Im vorliegenden Bericht spiegelt sich wider, dass über die vergangenen Jahre Themen in die Mitte des Interesses gerückt sind, die vor fünf oder zehn Jahren noch nicht wirklich auf der Tagesordnung standen. Dazu gehört die Frage danach, was unter spirituellem Missbrauch zu verstehen ist und welche Rolle er bei der Anbahnung von sexueller Gewalt spielt, genauso wie die Aufmerksamkeit auf Missbrauch von vulnerablen Erwachsenen. Beides wird im Bericht erwähnt und behandelt, wobei die Autorinnen und der Autor immer wieder berechtigterweise darauf hinweisen, dass weitere Auseinandersetzung und Forschung zu diesen Feldern notwendig sind.
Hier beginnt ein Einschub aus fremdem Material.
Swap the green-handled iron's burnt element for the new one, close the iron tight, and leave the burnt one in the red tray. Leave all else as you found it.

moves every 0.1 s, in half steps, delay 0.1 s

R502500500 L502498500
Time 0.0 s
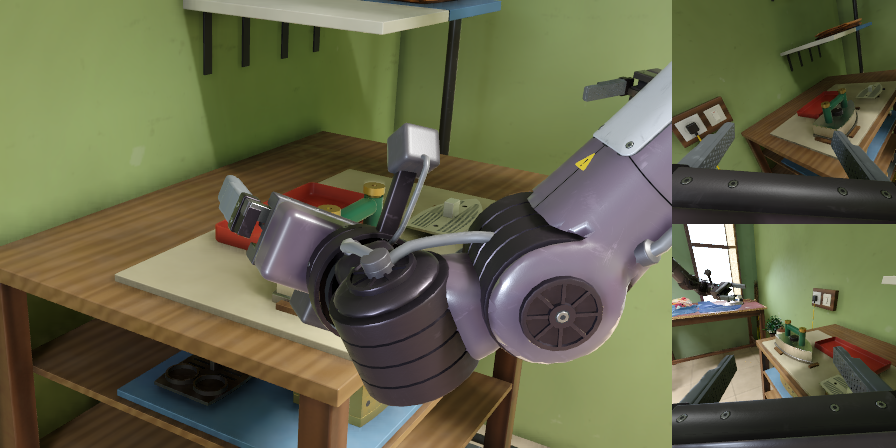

Wenn das Autorenteam die historische Einschätzung abgibt, dass in den USA und in Irland «bereits seit Jahrzehnten intensiv zum Thema … geforscht» worden sei, ist mir nicht klar, worauf man sich genau bezieht. Mir scheint bis heute in der Universitätswelt der USA eher ein grosser Widerstand gegen solche Forschungen vorzuherrschen. Dass auch die spanischen Bischöfe eine Untersuchung in Auftrag gegeben haben, die in Kürze erscheinen soll, ist den Autorinnen und dem Autor offenbar entgangen. Diese wenigen Ergänzungen wollen jedoch den Gesamteindruck keineswegs trüben. Der vorliegende Bericht kann zweifellos «die Tür zu einer umfassenden Auseinandersetzung mit dem Missbrauch in der katholischen Kirche in der Schweiz» und darüber hinaus öffnen. Es bleibt zu wünschen, dass dies auch tatsächlich geschieht – und dass es heilsam für die Betroffenen sowie aufrüttelnd für alle Katholikinnen und Katholiken in der Schweiz sein wird.